Fidèle à lui-même, il n'a montré aucune émotion : Pierre Suard, ancien président d'Alcatel Alsthom entre 1986 et 1995, a été blanchi hier par le Tribunal correctionnel d'Evry de toute accusation dans une sombre affaire de témoin. Imperturbable, celui qu'on avait appelé "l'homme le plus puissant de France" a quitté le tribunal sans faire de commentaire, estimant seulement que cette décision n'était pas "heureuse mais normale". C'est pourtant cette petite affaire qui est à l'origine de sa déchéance, alors qu'il avait fait de sa société un des plus grands groupes d'Europe. En 1994, Denis Gazeau, l'ancien chef comptable de la filiale Alcatel-CIT dénonce des pratiques qui seraient frauduleuses, selon lui, dans la société. Entre autres, Alcatel aurait surfacturé volontairement plus d'un milliard de francs de l'époque à France Télécom ! C'est cette affaire qui sera directement à l'origine du départ de Pierre Suard. Dix ans après, l'enquête n'est toujours pas bouclée.

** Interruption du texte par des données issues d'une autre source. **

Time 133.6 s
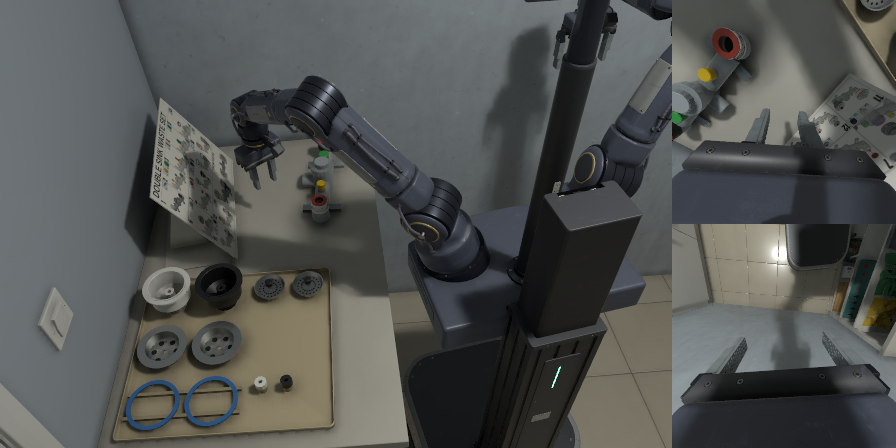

En revanche, Denis Gazeau avait accusé directement Pierre Suard d'avoir tenté de faire pression sur lui en le faisant suivre et surveiller pendant plus d'un mois. L'ancien président n'a pas nié, expliquant à l'audience en mai dernier une histoire rocambolesque d'espionnage technologique mettant en cause Erikson, à l'époque concurrent direct d'Alcatel, pour fabriquer des téléphones portables.

Finalement, les juges ont préféré renvoyer tout le monde dos à dos en prononçant la relaxe pour Pierre Suard et les trois autres personnes qui étaient renvoyées avec lui.